The book investigates the interactions among food systems, diets, human health, and the climate crisis. It draws on my experiences (along with my team and many colleagues) working and living in Africa, Asia, Europe, and the Americas. It describes how food systems must change to slow and reverse the stark trends we see with increased hunger and obesity, catastrophic climate change, and inequities. The book draws attention to the idea that the very nature of food and food systems can play a significant role in fixing these vexing challenges and bring communities together.

Food books abound—cookbooks by celebrity chefs (thanks Anthony Bourdain!), history of food and cuisines, and self-help diet books. My book does not delve into these areas much. Instead, it delves deep into politics and shows that if we take a “business as usual” path of how food systems have, are, and will operate, there will be significant negative consequences on human and planetary health. It provides examples of what can be done by the various actors like government and food and agriculture industries to promote healthy, sustainable, and equitable diets, sustain the earth’s biodiversity, and protect the environment and all species living on the planet. And last, it raises readers’ food and environmental literacy and empowers readers to take immediate and long-term changes by helping them make informed decisions when they walk into restaurants, grocery stores, farmers' markets, and their kitchens.
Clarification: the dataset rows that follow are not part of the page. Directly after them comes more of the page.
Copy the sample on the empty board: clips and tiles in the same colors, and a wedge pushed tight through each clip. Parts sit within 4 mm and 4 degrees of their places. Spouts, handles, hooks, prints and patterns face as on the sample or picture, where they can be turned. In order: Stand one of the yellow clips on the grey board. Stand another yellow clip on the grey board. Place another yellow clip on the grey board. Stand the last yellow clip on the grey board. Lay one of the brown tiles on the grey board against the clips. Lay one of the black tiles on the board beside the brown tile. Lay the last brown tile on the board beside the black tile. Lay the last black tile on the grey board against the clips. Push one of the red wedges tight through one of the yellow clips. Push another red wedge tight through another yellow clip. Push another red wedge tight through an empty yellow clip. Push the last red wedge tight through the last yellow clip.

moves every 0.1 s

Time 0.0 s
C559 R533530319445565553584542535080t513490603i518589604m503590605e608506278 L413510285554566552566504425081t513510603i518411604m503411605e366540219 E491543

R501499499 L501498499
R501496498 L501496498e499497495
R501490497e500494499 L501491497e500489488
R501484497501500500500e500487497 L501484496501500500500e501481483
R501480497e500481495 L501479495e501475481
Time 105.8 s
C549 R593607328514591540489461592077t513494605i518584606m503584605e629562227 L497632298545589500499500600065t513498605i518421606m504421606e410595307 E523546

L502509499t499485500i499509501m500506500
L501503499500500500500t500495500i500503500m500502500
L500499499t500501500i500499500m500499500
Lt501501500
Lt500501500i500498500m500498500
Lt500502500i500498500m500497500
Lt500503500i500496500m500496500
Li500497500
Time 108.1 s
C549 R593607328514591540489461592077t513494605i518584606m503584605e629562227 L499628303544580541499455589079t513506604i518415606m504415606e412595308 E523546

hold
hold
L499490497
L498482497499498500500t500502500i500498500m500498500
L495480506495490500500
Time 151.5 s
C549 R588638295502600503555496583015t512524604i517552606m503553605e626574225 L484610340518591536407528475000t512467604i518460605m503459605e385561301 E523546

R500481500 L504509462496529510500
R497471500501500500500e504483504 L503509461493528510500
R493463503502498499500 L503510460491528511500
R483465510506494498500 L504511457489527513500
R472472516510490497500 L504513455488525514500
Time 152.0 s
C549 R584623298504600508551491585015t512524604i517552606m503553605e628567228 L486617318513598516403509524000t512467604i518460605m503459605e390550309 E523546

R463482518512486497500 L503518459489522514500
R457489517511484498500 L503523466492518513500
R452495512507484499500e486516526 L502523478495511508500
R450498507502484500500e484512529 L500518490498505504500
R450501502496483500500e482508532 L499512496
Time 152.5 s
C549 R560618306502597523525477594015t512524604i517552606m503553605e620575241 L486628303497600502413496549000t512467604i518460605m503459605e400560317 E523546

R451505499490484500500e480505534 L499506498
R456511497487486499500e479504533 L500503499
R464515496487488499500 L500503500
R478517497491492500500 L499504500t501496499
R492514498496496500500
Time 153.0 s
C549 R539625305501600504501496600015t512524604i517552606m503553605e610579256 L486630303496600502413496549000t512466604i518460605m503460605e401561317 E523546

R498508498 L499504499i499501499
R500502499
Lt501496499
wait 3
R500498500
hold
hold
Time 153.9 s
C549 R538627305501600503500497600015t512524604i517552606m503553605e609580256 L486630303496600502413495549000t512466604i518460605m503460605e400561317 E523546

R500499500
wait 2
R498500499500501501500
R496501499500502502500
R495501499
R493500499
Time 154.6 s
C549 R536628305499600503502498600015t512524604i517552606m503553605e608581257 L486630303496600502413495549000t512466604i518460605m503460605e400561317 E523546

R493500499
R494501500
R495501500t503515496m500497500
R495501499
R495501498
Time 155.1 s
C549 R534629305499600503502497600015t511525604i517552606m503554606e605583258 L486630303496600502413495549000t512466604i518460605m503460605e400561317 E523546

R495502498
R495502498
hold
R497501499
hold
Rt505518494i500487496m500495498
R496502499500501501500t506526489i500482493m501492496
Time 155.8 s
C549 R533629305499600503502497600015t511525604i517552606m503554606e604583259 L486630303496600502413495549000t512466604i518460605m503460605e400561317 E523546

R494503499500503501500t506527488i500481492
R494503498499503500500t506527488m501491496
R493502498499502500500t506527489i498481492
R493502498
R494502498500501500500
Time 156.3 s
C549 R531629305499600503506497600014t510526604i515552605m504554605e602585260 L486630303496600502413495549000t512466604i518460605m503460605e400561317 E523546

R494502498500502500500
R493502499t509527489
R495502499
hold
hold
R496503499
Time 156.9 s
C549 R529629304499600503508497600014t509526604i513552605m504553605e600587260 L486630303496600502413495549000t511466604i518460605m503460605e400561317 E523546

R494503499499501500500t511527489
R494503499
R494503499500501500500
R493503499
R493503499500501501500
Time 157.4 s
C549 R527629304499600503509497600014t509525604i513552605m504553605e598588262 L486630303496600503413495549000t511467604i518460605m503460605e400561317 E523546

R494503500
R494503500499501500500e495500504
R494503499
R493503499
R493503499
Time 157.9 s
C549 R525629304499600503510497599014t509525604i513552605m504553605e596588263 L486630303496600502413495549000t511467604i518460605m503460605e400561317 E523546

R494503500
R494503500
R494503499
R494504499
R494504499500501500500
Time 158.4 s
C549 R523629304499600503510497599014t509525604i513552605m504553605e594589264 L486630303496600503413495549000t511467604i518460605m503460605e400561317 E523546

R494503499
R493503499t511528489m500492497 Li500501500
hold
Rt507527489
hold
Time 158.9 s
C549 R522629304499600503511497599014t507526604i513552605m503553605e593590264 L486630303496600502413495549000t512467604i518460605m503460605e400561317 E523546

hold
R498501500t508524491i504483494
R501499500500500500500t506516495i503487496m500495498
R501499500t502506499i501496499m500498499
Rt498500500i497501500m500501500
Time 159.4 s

The book changed the way I communicate my work. It is not easy to write about a complex topic like food systems and ensure that it inspires eaters, global experts in governments, and those working in and shaping food systems to make better decisions. I tried my best to bring to life some of my experiences working in different countries—from very poor to prosperous—and the experiences of those I have worked with and shared time with in deeply rural and urban pockets of the planet. It provides a nuanced story that takes you away from computer and desk research to farmer’s fields, families’ kitchens, and United Nations’ working forums.

I hope the book shows readers how our everyday diets are the products of massive, interconnected, and highly complex food systems that extend from the seedlings in a farmer’s field to the global distribution and marketing networks that deliver food to our plates. These systems have direct and substantial impacts on poverty, the planet’s natural resources, the nutrition of individuals and populations, the composition of the atmosphere, and social equity. They also are incredibly vulnerable to the climatic changes that we have already seen and that will accelerate in the future.